Uso compassivo e protocolo rigoroso para casos sem alternativas eficazes

O uso da polilaminina no HUOP ocorreu por meio do mecanismo regulatório do uso compassivo da Anvisa, destinado a terapias experimentais em situações onde não existem opções eficazes disponíveis. A equipe médica, liderada pelo neurocirurgião e professor da Unioeste Lázaro de Lima, realizou uma análise criteriosa para garantir que o paciente estivesse apto para receber a substância. O médico Arthur Luiz Freitas Forte, integrante da equipe de pesquisa, destaca que o procedimento seguiu um protocolo rigoroso, com total transparência para o paciente e familiares, que aceitaram a possibilidade científica mesmo sem garantias absolutas.

Integração entre ensino, pesquisa e assistência no HUOP fortalece inovação médica

O coordenador do curso de Medicina da Unioeste, Marcius Benigno M. dos Santos, ressalta que a aplicação da polilaminina demonstra a essência do hospital universitário, onde ensino, pesquisa e assistência se unem. A participação em estudos inovadores transforma a formação dos futuros médicos, mantendo-os alinhados com os avanços científicos sem perder a esperança na busca por soluções. O diretor geral do HUOP, Rafael Muniz de Oliveira, destaca o protagonismo da instituição, que vem implementando diversas ações pioneiras, sempre com foco no paciente e no apoio da Secretaria de Saúde do Estado do Paraná.

Monitoramento e reabilitação pós-aplicação garantem acompanhamento completo do paciente

Após a aplicação da polilaminina, o paciente permanece em acompanhamento clínico rigoroso, incluindo exames periódicos, avaliações neurológicas e fisioterapia intensiva. A reabilitação multiprofissional é fundamental para observar possíveis respostas motoras e ajustar o tratamento conforme a evolução. Essa fase é crucial para validar a eficácia da polilaminina em casos reais e contribuir para futuras fases de pesquisa, que poderão levar à aprovação comercial do medicamento pela Anvisa.
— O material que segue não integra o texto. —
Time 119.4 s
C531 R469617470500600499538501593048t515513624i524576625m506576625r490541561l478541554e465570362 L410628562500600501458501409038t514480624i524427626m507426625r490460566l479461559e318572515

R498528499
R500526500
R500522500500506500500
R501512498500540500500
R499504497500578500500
Perspectivas futuras para o tratamento de lesões medulares com polilaminina

Embora ainda esteja em fase inicial de estudo clínico, a polilaminina apresenta resultados promissores para o tratamento de traumas raquimedulares agudos. O recente estudo preliminar da UFRJ, com oito pacientes, reforça o potencial terapêutico da substância. Caso todas as fases de desenvolvimento sejam bem-sucedidas, será possível solicitar o registro sanitário da polilaminina e, posteriormente, sua comercialização, ampliando as opções de tratamento para pacientes com lesões medulares no Brasil e no mundo.